The NCAA tournament was partially turned on end before it even started on Tuesday when Syracuse announced that star Fab Melo would not be eligible for the tournament. It sent people scurrying to toss their brackets in the trash or at least get out the eraser as the Orange lost a dynamic player.
Now everyone is wondering just how far Syracuse can go without Melo. Never fear, coach Jim Boeheim says. He believes that his players will be more emotionally ready because they know they have to pick up the slack with Melo out. And he says the team has played without him before, so that should help as well.
Jim Boeheim joined Westwood One with Scott Graham to discuss preparing for NCAA tournament games, how his team will handle the absence of Fab Melo, taking on UNC-Asheville in their first game and the success of this team particularly because of all that’s gone on throughout this season.

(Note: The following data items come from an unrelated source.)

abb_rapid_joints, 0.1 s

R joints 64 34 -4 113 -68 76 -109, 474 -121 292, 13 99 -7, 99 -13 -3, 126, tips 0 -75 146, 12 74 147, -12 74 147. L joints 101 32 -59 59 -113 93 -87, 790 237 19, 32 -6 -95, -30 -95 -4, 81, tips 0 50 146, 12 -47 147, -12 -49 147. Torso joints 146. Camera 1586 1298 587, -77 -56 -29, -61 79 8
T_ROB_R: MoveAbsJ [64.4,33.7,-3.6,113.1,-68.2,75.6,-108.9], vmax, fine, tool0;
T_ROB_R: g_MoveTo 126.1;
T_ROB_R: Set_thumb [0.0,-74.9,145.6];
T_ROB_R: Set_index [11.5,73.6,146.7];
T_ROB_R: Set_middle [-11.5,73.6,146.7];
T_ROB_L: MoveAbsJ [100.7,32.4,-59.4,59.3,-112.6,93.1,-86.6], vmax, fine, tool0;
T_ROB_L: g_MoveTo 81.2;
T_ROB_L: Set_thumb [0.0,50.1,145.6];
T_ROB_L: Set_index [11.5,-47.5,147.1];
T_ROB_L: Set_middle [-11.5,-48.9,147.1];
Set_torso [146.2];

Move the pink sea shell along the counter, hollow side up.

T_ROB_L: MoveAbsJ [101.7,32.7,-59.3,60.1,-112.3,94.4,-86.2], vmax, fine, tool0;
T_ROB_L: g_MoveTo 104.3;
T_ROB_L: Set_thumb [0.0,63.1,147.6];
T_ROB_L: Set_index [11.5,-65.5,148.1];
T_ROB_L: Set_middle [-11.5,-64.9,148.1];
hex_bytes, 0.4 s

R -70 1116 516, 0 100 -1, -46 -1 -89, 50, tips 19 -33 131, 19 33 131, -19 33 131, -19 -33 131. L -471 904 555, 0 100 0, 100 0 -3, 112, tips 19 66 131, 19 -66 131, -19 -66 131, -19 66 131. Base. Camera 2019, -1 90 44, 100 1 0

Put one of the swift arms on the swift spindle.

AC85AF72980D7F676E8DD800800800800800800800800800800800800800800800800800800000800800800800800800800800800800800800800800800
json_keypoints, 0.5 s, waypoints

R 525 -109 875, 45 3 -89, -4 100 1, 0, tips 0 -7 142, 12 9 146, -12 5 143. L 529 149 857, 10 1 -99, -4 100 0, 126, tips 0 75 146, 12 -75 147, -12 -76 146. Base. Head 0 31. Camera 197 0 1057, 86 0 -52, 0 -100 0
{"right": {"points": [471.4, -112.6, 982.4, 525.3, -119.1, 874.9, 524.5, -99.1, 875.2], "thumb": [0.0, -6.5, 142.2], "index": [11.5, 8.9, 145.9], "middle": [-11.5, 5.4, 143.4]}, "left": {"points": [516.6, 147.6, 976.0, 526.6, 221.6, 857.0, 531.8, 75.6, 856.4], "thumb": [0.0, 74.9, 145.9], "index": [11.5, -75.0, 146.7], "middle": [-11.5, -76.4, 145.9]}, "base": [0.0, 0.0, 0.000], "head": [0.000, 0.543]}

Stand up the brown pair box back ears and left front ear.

What’s different about preparing for an NCAA tournament game as opposed to preparing for normal games?:
“You try to do what you’ve been doing all year long. You try to get a little bit familiar with your new opponent. You’re more familiar with your conference people, but they’re more familiar with you, too, so it’s a little bit of a tradeoff there. But when you come into the tournament, you want your team to be able to play at its highest level. That’s what you’re really concerned about. I think when you play in this tournament, you want to walk away thinking, ‘All right, we played as close to as well as we can play.’ And whatever happens, happens.”
How do you think your team will handle the absence of Fab Melo emotionally?:
“I think they really take the opposite view. They’re going to emotionally want to be better because they know he’s not there. They know they’re going to have to play better. Emotionally, they’re going to be more ready, if that’s possible. The NCAA tournament, you’re ready to play anyway. But I think our players will be ready to play even moreso because they know they’re going to have to play better. They don’t have him back there which obviously weakens our defense a little bit, but they’re going to be anxious to prove that they’re a good basketball team. We played without him a couple times this year and did all right in a couple games, so at least we’ve had that experience.”
On facing a guard-heavy team in UNC-Asheville that has experience:
“They’re a very good basketball team and we’ve played teams that have very good guards and they have very good guards. So, that’s something you know going into the game and we have to make sure, defensively, that we’re prepared to play against that type of team.”
Is this as good a group as you’ve had considering they’ve won 31 games and done so during a bit of a tumultuous time?:
“This team has gotten the most out of this season. I think in college basketball today, teams are nowhere near as good as they were 10 or 15 years ago. There’s not even an argument. Kids leaving early, the spreading out of talent, it’s a whole different ballgame now. But as far as what this team’s accomplished, they’ve accomplished more in the regular season than any team I’ve ever coached. In the Big East, only one other team, Connecticut, has won 17 games in a year. So, obviously, they’ve done everything you could ask them to do. It has been a tremendously up and down year. There’s been a lot of stuff we’ve dealt with and the players have dealt with and they’ve always focused on what’s important.”